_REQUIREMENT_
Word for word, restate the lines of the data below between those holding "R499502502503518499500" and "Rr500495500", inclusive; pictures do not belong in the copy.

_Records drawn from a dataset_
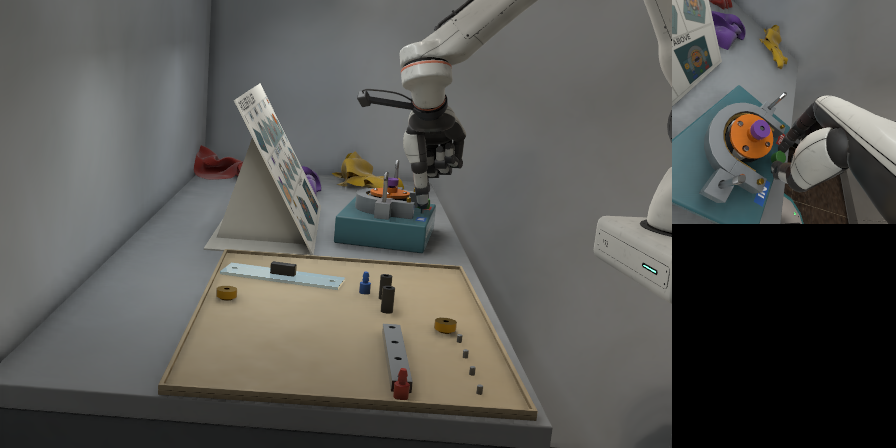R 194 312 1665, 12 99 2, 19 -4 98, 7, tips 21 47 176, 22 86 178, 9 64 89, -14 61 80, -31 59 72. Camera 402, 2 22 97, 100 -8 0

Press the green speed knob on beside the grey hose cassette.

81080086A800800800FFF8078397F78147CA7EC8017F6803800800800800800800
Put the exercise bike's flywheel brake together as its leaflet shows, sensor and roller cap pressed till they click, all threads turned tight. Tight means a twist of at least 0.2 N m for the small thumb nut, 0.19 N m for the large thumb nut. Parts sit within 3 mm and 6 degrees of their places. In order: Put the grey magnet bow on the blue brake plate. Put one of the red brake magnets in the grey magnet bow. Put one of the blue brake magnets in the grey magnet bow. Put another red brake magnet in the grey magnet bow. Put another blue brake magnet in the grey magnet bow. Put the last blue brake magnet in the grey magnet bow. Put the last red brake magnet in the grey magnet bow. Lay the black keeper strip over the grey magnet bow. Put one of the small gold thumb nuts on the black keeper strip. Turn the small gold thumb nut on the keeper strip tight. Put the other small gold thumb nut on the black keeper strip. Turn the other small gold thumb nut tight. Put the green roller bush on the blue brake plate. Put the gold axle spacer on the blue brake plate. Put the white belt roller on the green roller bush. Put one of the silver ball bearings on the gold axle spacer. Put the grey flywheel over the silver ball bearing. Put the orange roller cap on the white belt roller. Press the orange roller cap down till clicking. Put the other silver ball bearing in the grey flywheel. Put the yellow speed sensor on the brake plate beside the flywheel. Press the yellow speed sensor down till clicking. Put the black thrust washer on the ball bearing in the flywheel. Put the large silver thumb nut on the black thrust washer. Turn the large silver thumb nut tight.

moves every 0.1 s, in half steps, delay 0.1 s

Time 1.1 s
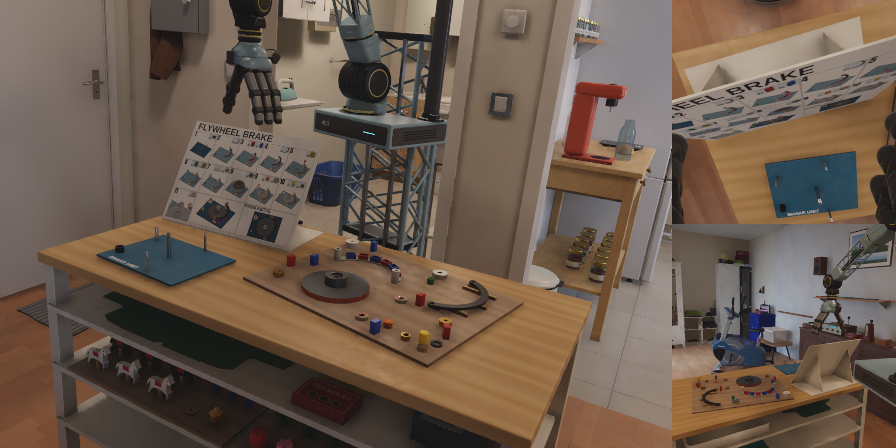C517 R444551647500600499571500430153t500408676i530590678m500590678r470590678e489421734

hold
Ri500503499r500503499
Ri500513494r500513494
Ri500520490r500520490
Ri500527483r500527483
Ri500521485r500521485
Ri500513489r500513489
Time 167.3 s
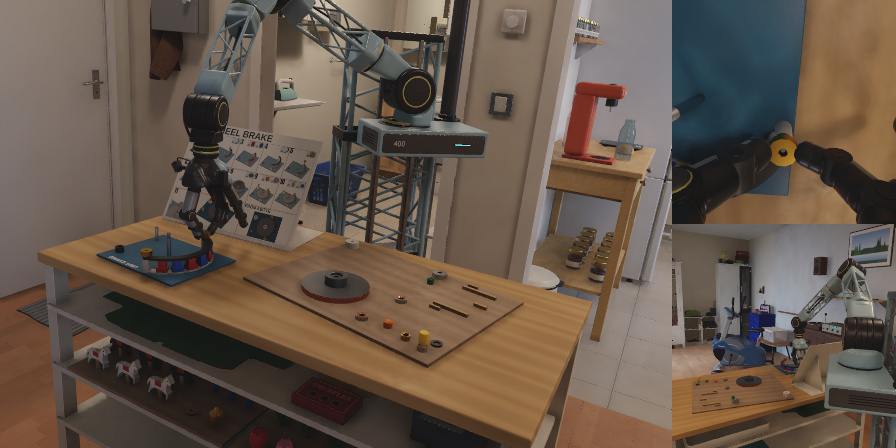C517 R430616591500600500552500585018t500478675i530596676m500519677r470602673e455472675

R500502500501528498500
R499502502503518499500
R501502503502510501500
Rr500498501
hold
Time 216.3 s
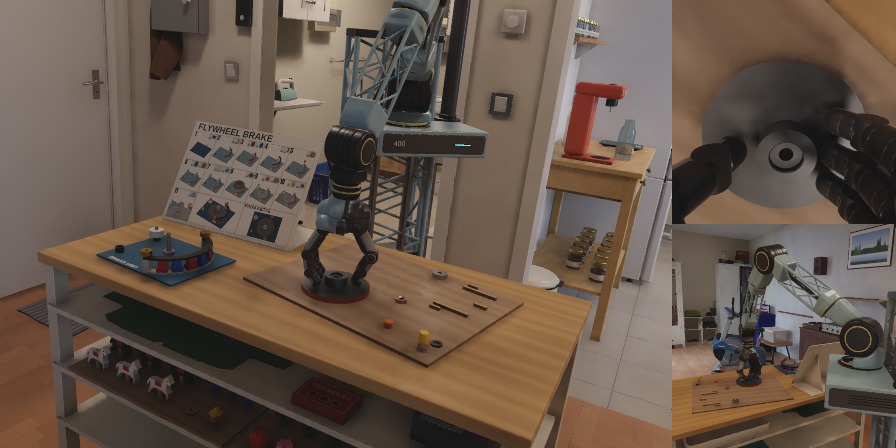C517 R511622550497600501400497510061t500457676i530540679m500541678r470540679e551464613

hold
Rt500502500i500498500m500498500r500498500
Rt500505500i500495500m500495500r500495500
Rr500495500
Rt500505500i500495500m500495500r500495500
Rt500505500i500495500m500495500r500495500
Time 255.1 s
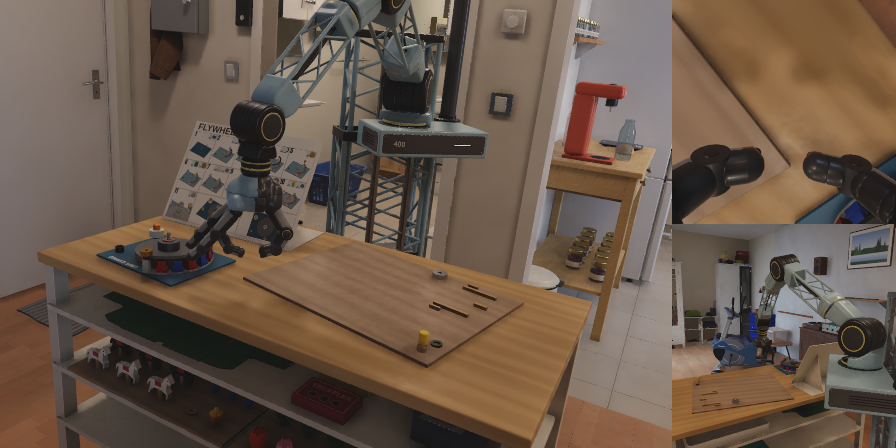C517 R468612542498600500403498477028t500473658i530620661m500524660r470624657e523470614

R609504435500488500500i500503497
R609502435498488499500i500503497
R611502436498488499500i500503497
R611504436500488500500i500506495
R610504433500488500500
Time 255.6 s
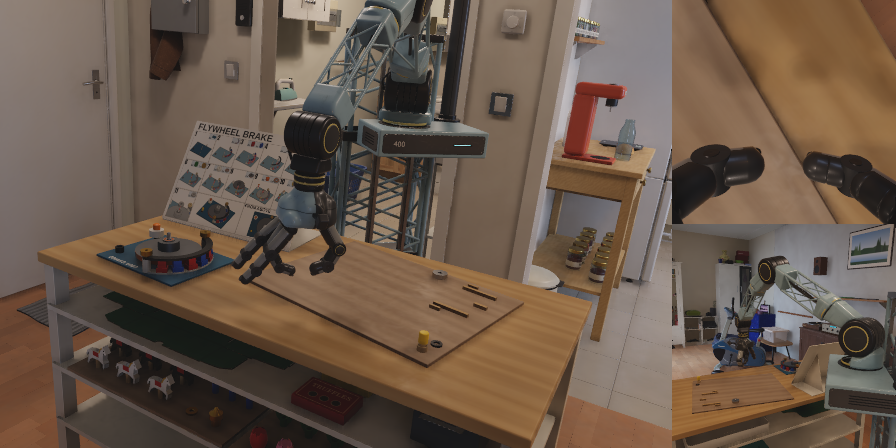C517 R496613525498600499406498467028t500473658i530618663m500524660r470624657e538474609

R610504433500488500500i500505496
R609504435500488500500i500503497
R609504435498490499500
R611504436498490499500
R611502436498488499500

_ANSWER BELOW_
R499502502503518499500
R501502503502510501500
Rr500498501
hold
Time 216.3 s
C517 R511622550497600501400497510061t500457676i530540679m500541678r470540679e551464613

hold
Rt500502500i500498500m500498500r500498500
Rt500505500i500495500m500495500r500495500
Rr500495500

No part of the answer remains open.